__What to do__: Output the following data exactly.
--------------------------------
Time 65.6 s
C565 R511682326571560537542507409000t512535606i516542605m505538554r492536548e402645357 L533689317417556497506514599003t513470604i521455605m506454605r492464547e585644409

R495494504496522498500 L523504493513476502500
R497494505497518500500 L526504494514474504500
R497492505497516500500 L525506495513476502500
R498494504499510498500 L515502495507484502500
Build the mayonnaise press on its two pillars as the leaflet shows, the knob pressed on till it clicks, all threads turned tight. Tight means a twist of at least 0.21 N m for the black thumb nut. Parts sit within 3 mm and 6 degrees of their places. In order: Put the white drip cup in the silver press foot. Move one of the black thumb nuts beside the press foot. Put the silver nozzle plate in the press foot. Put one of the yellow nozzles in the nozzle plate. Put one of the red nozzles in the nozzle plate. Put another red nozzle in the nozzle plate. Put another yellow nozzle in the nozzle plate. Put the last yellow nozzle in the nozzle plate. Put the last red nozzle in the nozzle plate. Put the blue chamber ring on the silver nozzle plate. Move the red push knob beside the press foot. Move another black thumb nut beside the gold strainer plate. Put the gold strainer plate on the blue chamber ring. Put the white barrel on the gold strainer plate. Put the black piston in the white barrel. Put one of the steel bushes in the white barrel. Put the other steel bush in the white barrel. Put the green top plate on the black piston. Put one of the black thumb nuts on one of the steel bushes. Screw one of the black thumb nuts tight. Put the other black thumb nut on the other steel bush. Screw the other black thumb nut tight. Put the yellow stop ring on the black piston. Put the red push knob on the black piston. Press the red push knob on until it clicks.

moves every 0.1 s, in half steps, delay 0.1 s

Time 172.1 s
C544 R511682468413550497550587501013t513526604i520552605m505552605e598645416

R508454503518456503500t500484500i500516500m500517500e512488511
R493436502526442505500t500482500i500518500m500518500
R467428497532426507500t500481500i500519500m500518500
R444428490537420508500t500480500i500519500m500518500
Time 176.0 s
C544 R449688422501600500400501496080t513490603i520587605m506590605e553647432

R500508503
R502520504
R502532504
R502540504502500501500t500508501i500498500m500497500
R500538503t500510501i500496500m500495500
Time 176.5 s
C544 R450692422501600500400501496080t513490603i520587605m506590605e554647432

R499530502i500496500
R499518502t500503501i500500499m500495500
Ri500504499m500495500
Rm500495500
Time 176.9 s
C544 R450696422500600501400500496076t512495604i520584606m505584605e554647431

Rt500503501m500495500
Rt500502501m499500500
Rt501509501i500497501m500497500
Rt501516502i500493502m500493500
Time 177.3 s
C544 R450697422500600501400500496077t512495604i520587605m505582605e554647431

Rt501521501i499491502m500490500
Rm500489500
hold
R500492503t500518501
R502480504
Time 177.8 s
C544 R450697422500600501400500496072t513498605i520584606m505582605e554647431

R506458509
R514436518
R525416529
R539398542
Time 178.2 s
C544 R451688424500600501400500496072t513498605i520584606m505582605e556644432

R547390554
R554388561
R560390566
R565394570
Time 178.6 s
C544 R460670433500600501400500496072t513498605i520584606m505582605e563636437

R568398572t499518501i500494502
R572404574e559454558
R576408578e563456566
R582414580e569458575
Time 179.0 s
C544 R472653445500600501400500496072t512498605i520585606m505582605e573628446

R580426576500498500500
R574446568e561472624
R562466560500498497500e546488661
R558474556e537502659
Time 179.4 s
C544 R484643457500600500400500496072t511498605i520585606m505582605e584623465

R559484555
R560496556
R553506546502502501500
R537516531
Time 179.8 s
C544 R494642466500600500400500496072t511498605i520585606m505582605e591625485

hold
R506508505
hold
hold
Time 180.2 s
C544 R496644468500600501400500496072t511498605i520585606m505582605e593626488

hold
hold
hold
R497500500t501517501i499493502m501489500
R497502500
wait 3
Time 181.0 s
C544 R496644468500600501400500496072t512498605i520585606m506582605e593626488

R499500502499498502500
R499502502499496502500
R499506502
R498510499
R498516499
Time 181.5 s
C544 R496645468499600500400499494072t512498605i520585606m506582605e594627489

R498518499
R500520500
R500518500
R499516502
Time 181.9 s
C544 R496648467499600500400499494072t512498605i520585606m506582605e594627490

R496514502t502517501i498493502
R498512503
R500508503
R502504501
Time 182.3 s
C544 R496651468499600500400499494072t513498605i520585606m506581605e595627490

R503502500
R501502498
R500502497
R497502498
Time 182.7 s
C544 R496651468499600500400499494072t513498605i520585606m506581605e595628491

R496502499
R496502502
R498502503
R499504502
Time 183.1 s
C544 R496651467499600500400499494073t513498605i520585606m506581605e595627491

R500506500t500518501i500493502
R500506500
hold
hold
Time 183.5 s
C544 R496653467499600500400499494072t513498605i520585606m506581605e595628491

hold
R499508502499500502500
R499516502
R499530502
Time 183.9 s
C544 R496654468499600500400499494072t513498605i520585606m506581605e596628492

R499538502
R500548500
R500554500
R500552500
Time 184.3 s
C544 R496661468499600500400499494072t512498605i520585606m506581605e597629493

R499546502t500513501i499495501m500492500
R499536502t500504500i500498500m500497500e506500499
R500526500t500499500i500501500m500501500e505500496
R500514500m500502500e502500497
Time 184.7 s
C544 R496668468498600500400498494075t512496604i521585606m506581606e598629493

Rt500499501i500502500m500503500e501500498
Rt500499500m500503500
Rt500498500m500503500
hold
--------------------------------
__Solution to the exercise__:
Time 65.6 s
C565 R511682326571560537542507409000t512535606i516542605m505538554r492536548e402645357 L533689317417556497506514599003t513470604i521455605m506454605r492464547e585644409

R495494504496522498500 L523504493513476502500
R497494505497518500500 L526504494514474504500
R497492505497516500500 L525506495513476502500
R498494504499510498500 L515502495507484502500
Build the mayonnaise press on its two pillars as the leaflet shows, the knob pressed on till it clicks, all threads turned tight. Tight means a twist of at least 0.21 N m for the black thumb nut. Parts sit within 3 mm and 6 degrees of their places. In order: Put the white drip cup in the silver press foot. Move one of the black thumb nuts beside the press foot. Put the silver nozzle plate in the press foot. Put one of the yellow nozzles in the nozzle plate. Put one of the red nozzles in the nozzle plate. Put another red nozzle in the nozzle plate. Put another yellow nozzle in the nozzle plate. Put the last yellow nozzle in the nozzle plate. Put the last red nozzle in the nozzle plate. Put the blue chamber ring on the silver nozzle plate. Move the red push knob beside the press foot. Move another black thumb nut beside the gold strainer plate. Put the gold strainer plate on the blue chamber ring. Put the white barrel on the gold strainer plate. Put the black piston in the white barrel. Put one of the steel bushes in the white barrel. Put the other steel bush in the white barrel. Put the green top plate on the black piston. Put one of the black thumb nuts on one of the steel bushes. Screw one of the black thumb nuts tight. Put the other black thumb nut on the other steel bush. Screw the other black thumb nut tight. Put the yellow stop ring on the black piston. Put the red push knob on the black piston. Press the red push knob on until it clicks.

moves every 0.1 s, in half steps, delay 0.1 s

Time 172.1 s
C544 R511682468413550497550587501013t513526604i520552605m505552605e598645416

R508454503518456503500t500484500i500516500m500517500e512488511
R493436502526442505500t500482500i500518500m500518500
R467428497532426507500t500481500i500519500m500518500
R444428490537420508500t500480500i500519500m500518500
Time 176.0 s
C544 R449688422501600500400501496080t513490603i520587605m506590605e553647432

R500508503
R502520504
R502532504
R502540504502500501500t500508501i500498500m500497500
R500538503t500510501i500496500m500495500
Time 176.5 s
C544 R450692422501600500400501496080t513490603i520587605m506590605e554647432

R499530502i500496500
R499518502t500503501i500500499m500495500
Ri500504499m500495500
Rm500495500
Time 176.9 s
C544 R450696422500600501400500496076t512495604i520584606m505584605e554647431

Rt500503501m500495500
Rt500502501m499500500
Rt501509501i500497501m500497500
Rt501516502i500493502m500493500
Time 177.3 s
C544 R450697422500600501400500496077t512495604i520587605m505582605e554647431

Rt501521501i499491502m500490500
Rm500489500
hold
R500492503t500518501
R502480504
Time 177.8 s
C544 R450697422500600501400500496072t513498605i520584606m505582605e554647431

R506458509
R514436518
R525416529
R539398542
Time 178.2 s
C544 R451688424500600501400500496072t513498605i520584606m505582605e556644432

R547390554
R554388561
R560390566
R565394570
Time 178.6 s
C544 R460670433500600501400500496072t513498605i520584606m505582605e563636437

R568398572t499518501i500494502
R572404574e559454558
R576408578e563456566
R582414580e569458575
Time 179.0 s
C544 R472653445500600501400500496072t512498605i520585606m505582605e573628446

R580426576500498500500
R574446568e561472624
R562466560500498497500e546488661
R558474556e537502659
Time 179.4 s
C544 R484643457500600500400500496072t511498605i520585606m505582605e584623465

R559484555
R560496556
R553506546502502501500
R537516531
Time 179.8 s
C544 R494642466500600500400500496072t511498605i520585606m505582605e591625485

hold
R506508505
hold
hold
Time 180.2 s
C544 R496644468500600501400500496072t511498605i520585606m505582605e593626488

hold
hold
hold
R497500500t501517501i499493502m501489500
R497502500
wait 3
Time 181.0 s
C544 R496644468500600501400500496072t512498605i520585606m506582605e593626488

R499500502499498502500
R499502502499496502500
R499506502
R498510499
R498516499
Time 181.5 s
C544 R496645468499600500400499494072t512498605i520585606m506582605e594627489

R498518499
R500520500
R500518500
R499516502
Time 181.9 s
C544 R496648467499600500400499494072t512498605i520585606m506582605e594627490

R496514502t502517501i498493502
R498512503
R500508503
R502504501
Time 182.3 s
C544 R496651468499600500400499494072t513498605i520585606m506581605e595627490

R503502500
R501502498
R500502497
R497502498
Time 182.7 s
C544 R496651468499600500400499494072t513498605i520585606m506581605e595628491

R496502499
R496502502
R498502503
R499504502
Time 183.1 s
C544 R496651467499600500400499494073t513498605i520585606m506581605e595627491

R500506500t500518501i500493502
R500506500
hold
hold
Time 183.5 s
C544 R496653467499600500400499494072t513498605i520585606m506581605e595628491

hold
R499508502499500502500
R499516502
R499530502
Time 183.9 s
C544 R496654468499600500400499494072t513498605i520585606m506581605e596628492

R499538502
R500548500
R500554500
R500552500
Time 184.3 s
C544 R496661468499600500400499494072t512498605i520585606m506581605e597629493

R499546502t500513501i499495501m500492500
R499536502t500504500i500498500m500497500e506500499
R500526500t500499500i500501500m500501500e505500496
R500514500m500502500e502500497
Time 184.7 s
C544 R496668468498600500400498494075t512496604i521585606m506581606e598629493

Rt500499501i500502500m500503500e501500498
Rt500499500m500503500
Rt500498500m500503500
hold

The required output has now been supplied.